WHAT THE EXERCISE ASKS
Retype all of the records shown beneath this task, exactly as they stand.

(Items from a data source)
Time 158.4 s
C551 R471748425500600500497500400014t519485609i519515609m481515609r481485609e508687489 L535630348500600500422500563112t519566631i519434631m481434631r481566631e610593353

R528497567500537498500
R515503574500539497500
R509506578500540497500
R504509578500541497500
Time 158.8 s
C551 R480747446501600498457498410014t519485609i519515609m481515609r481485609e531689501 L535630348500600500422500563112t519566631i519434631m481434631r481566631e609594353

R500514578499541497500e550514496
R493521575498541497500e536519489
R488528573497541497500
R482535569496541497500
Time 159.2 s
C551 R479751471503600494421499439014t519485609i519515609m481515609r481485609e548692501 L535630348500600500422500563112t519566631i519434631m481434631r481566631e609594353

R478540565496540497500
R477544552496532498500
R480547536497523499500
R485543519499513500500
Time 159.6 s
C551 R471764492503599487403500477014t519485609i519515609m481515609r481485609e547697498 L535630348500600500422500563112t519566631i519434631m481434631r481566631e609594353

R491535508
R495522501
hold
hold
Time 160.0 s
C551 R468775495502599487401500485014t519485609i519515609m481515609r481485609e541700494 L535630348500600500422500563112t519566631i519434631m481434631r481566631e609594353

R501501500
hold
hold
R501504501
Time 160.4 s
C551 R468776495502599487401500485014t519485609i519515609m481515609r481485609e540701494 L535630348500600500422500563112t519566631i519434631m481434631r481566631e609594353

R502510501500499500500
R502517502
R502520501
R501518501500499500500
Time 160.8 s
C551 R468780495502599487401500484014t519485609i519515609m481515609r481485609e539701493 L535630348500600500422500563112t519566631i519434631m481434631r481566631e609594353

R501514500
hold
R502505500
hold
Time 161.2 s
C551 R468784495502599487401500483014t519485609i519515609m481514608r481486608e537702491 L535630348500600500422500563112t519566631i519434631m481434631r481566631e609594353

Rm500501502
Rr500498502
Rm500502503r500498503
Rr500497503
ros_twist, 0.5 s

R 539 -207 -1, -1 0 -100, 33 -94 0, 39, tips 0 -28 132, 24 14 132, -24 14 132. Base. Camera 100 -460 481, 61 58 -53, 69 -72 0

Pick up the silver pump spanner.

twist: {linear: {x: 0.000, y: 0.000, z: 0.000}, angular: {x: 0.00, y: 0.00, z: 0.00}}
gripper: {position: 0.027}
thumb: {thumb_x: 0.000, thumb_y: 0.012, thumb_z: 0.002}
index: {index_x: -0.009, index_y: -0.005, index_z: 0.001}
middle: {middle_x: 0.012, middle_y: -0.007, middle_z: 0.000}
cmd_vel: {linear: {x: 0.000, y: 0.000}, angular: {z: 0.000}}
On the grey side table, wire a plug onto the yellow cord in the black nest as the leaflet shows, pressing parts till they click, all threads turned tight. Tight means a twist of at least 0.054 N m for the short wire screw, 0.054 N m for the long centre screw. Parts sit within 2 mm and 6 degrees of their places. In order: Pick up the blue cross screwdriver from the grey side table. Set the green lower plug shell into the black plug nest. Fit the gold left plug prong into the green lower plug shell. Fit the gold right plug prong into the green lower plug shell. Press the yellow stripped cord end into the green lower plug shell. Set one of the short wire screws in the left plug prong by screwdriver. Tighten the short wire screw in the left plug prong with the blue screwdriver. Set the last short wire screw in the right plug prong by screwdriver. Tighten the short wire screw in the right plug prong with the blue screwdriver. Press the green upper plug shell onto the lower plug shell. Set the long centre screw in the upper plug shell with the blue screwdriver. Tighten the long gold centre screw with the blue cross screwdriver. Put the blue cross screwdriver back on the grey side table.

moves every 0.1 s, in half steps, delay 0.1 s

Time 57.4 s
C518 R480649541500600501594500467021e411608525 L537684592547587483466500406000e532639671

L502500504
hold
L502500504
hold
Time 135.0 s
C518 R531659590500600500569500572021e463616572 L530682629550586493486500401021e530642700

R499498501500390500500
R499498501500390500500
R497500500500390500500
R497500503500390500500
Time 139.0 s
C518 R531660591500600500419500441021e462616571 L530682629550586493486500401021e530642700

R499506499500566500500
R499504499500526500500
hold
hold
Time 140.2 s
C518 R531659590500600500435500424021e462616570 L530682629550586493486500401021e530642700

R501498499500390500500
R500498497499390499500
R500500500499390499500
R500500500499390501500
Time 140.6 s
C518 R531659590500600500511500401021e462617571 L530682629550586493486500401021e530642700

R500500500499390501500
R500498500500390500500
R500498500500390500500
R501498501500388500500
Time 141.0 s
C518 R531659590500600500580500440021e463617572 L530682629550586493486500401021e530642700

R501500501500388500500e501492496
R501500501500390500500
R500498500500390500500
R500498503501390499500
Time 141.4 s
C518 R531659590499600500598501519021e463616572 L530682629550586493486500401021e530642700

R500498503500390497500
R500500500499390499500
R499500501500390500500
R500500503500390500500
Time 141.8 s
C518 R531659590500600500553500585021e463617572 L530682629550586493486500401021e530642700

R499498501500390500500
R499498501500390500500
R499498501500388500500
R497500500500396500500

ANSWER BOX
Time 158.4 s
C551 R471748425500600500497500400014t519485609i519515609m481515609r481485609e508687489 L535630348500600500422500563112t519566631i519434631m481434631r481566631e610593353

R528497567500537498500
R515503574500539497500
R509506578500540497500
R504509578500541497500
Time 158.8 s
C551 R480747446501600498457498410014t519485609i519515609m481515609r481485609e531689501 L535630348500600500422500563112t519566631i519434631m481434631r481566631e609594353

R500514578499541497500e550514496
R493521575498541497500e536519489
R488528573497541497500
R482535569496541497500
Time 159.2 s
C551 R479751471503600494421499439014t519485609i519515609m481515609r481485609e548692501 L535630348500600500422500563112t519566631i519434631m481434631r481566631e609594353

R478540565496540497500
R477544552496532498500
R480547536497523499500
R485543519499513500500
Time 159.6 s
C551 R471764492503599487403500477014t519485609i519515609m481515609r481485609e547697498 L535630348500600500422500563112t519566631i519434631m481434631r481566631e609594353

R491535508
R495522501
hold
hold
Time 160.0 s
C551 R468775495502599487401500485014t519485609i519515609m481515609r481485609e541700494 L535630348500600500422500563112t519566631i519434631m481434631r481566631e609594353

R501501500
hold
hold
R501504501
Time 160.4 s
C551 R468776495502599487401500485014t519485609i519515609m481515609r481485609e540701494 L535630348500600500422500563112t519566631i519434631m481434631r481566631e609594353

R502510501500499500500
R502517502
R502520501
R501518501500499500500
Time 160.8 s
C551 R468780495502599487401500484014t519485609i519515609m481515609r481485609e539701493 L535630348500600500422500563112t519566631i519434631m481434631r481566631e609594353

R501514500
hold
R502505500
hold
Time 161.2 s
C551 R468784495502599487401500483014t519485609i519515609m481514608r481486608e537702491 L535630348500600500422500563112t519566631i519434631m481434631r481566631e609594353

Rm500501502
Rr500498502
Rm500502503r500498503
Rr500497503
ros_twist, 0.5 s

R 539 -207 -1, -1 0 -100, 33 -94 0, 39, tips 0 -28 132, 24 14 132, -24 14 132. Base. Camera 100 -460 481, 61 58 -53, 69 -72 0

Pick up the silver pump spanner.

twist: {linear: {x: 0.000, y: 0.000, z: 0.000}, angular: {x: 0.00, y: 0.00, z: 0.00}}
gripper: {position: 0.027}
thumb: {thumb_x: 0.000, thumb_y: 0.012, thumb_z: 0.002}
index: {index_x: -0.009, index_y: -0.005, index_z: 0.001}
middle: {middle_x: 0.012, middle_y: -0.007, middle_z: 0.000}
cmd_vel: {linear: {x: 0.000, y: 0.000}, angular: {z: 0.000}}
On the grey side table, wire a plug onto the yellow cord in the black nest as the leaflet shows, pressing parts till they click, all threads turned tight. Tight means a twist of at least 0.054 N m for the short wire screw, 0.054 N m for the long centre screw. Parts sit within 2 mm and 6 degrees of their places. In order: Pick up the blue cross screwdriver from the grey side table. Set the green lower plug shell into the black plug nest. Fit the gold left plug prong into the green lower plug shell. Fit the gold right plug prong into the green lower plug shell. Press the yellow stripped cord end into the green lower plug shell. Set one of the short wire screws in the left plug prong by screwdriver. Tighten the short wire screw in the left plug prong with the blue screwdriver. Set the last short wire screw in the right plug prong by screwdriver. Tighten the short wire screw in the right plug prong with the blue screwdriver. Press the green upper plug shell onto the lower plug shell. Set the long centre screw in the upper plug shell with the blue screwdriver. Tighten the long gold centre screw with the blue cross screwdriver. Put the blue cross screwdriver back on the grey side table.

moves every 0.1 s, in half steps, delay 0.1 s

Time 57.4 s
C518 R480649541500600501594500467021e411608525 L537684592547587483466500406000e532639671

L502500504
hold
L502500504
hold
Time 135.0 s
C518 R531659590500600500569500572021e463616572 L530682629550586493486500401021e530642700

R499498501500390500500
R499498501500390500500
R497500500500390500500
R497500503500390500500
Time 139.0 s
C518 R531660591500600500419500441021e462616571 L530682629550586493486500401021e530642700

R499506499500566500500
R499504499500526500500
hold
hold
Time 140.2 s
C518 R531659590500600500435500424021e462616570 L530682629550586493486500401021e530642700

R501498499500390500500
R500498497499390499500
R500500500499390499500
R500500500499390501500
Time 140.6 s
C518 R531659590500600500511500401021e462617571 L530682629550586493486500401021e530642700

R500500500499390501500
R500498500500390500500
R500498500500390500500
R501498501500388500500
Time 141.0 s
C518 R531659590500600500580500440021e463617572 L530682629550586493486500401021e530642700

R501500501500388500500e501492496
R501500501500390500500
R500498500500390500500
R500498503501390499500
Time 141.4 s
C518 R531659590499600500598501519021e463616572 L530682629550586493486500401021e530642700

R500498503500390497500
R500500500499390499500
R499500501500390500500
R500500503500390500500
Time 141.8 s
C518 R531659590500600500553500585021e463617572 L530682629550586493486500401021e530642700

R499498501500390500500
R499498501500390500500
R499498501500388500500
R497500500500396500500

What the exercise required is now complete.